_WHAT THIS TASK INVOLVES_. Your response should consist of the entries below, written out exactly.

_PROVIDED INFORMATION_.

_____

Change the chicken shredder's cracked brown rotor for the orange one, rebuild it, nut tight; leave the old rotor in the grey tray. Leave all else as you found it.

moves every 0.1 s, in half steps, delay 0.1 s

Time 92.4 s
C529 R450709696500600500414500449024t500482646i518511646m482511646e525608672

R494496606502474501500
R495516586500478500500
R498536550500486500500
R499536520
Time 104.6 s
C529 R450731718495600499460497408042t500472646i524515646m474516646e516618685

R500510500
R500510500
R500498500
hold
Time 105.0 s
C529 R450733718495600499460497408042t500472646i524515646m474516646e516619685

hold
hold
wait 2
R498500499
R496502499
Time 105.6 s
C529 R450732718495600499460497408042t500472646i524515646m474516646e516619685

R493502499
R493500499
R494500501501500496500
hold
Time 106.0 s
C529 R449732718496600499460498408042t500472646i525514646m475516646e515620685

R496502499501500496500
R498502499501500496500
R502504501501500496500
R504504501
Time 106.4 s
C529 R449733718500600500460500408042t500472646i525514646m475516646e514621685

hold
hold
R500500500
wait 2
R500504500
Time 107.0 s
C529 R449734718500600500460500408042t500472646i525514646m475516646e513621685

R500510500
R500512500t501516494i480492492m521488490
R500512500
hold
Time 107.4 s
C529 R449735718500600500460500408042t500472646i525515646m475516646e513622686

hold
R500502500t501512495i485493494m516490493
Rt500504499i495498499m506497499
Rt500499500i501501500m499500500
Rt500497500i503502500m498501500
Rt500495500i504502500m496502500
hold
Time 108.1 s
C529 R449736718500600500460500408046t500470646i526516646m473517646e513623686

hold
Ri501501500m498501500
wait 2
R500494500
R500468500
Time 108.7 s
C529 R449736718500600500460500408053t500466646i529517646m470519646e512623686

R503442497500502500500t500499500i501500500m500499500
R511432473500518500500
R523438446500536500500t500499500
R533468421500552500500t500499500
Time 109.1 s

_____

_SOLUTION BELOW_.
Change the chicken shredder's cracked brown rotor for the orange one, rebuild it, nut tight; leave the old rotor in the grey tray. Leave all else as you found it.

moves every 0.1 s, in half steps, delay 0.1 s

Time 92.4 s
C529 R450709696500600500414500449024t500482646i518511646m482511646e525608672

R494496606502474501500
R495516586500478500500
R498536550500486500500
R499536520
Time 104.6 s
C529 R450731718495600499460497408042t500472646i524515646m474516646e516618685

R500510500
R500510500
R500498500
hold
Time 105.0 s
C529 R450733718495600499460497408042t500472646i524515646m474516646e516619685

hold
hold
wait 2
R498500499
R496502499
Time 105.6 s
C529 R450732718495600499460497408042t500472646i524515646m474516646e516619685

R493502499
R493500499
R494500501501500496500
hold
Time 106.0 s
C529 R449732718496600499460498408042t500472646i525514646m475516646e515620685

R496502499501500496500
R498502499501500496500
R502504501501500496500
R504504501
Time 106.4 s
C529 R449733718500600500460500408042t500472646i525514646m475516646e514621685

hold
hold
R500500500
wait 2
R500504500
Time 107.0 s
C529 R449734718500600500460500408042t500472646i525514646m475516646e513621685

R500510500
R500512500t501516494i480492492m521488490
R500512500
hold
Time 107.4 s
C529 R449735718500600500460500408042t500472646i525515646m475516646e513622686

hold
R500502500t501512495i485493494m516490493
Rt500504499i495498499m506497499
Rt500499500i501501500m499500500
Rt500497500i503502500m498501500
Rt500495500i504502500m496502500
hold
Time 108.1 s
C529 R449736718500600500460500408046t500470646i526516646m473517646e513623686

hold
Ri501501500m498501500
wait 2
R500494500
R500468500
Time 108.7 s
C529 R449736718500600500460500408053t500466646i529517646m470519646e512623686

R503442497500502500500t500499500i501500500m500499500
R511432473500518500500
R523438446500536500500t500499500
R533468421500552500500t500499500
Time 109.1 s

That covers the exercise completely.